There's a very solid core here though - this is not the quickfire cash-in or licensed-after-the-fact awkwardness it could have been, given its origins. It really does feel like a Homeworld game, despite the transition from a galactic scale to a terrestrial one. I fear the relative lack of variety handicaps its potential to be a multiplayer hit and thus enjoy the sort of lifespan that the Homeworlds did/do, but as a singleplayer offering it's substantial and satisfying, so long as you can put up with some AI wobbles and a certain amount of going through the motions. As for its part in Homeworld lore, well, there's a lot for fans to pick over/yell about, but if you're into spaceships-as-mythology you should get something out of it.

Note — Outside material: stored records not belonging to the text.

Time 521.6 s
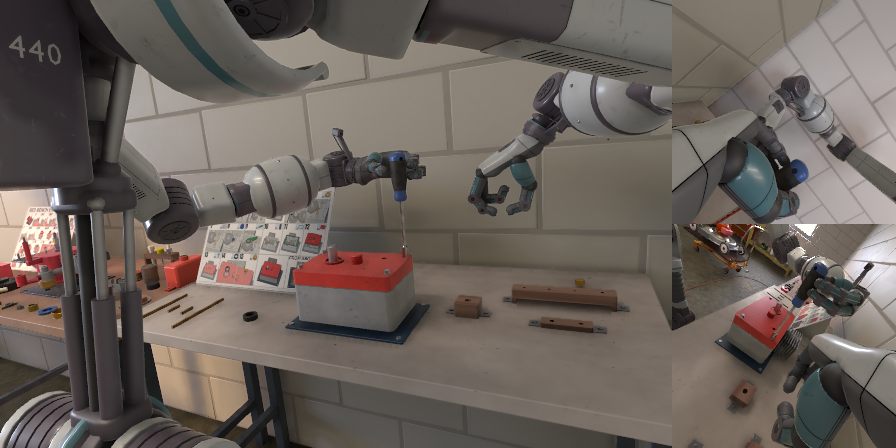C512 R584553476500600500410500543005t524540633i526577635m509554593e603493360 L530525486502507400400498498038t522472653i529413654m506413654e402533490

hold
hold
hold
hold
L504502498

In terms of being an RTS you can play even if you've never been anywhere near a Homeworld, yep, it is. Some of the major cutscenes won't mean as much, but then again they're so dry that I'm not sure they'd connect even were they about a brand new universe, and in any case you don't need any of that to justify or explain war machines fighting in the desert, which is what this game really is. And it's damn good at it.

Deserts of Kharak does manage to be standalone as well as prequel to an old series, and if you're tired of the twitchy frenzy which grips so many latter-day RTSes, Kharak is a smart and beautiful destination whether or not you still dream of Hiigara. It might be set on land, but by recent RTS standards it's nonetheless reaching for the stars.

Homeworld: Deserts Of Kharak is out now for Windows via Steam and Humble.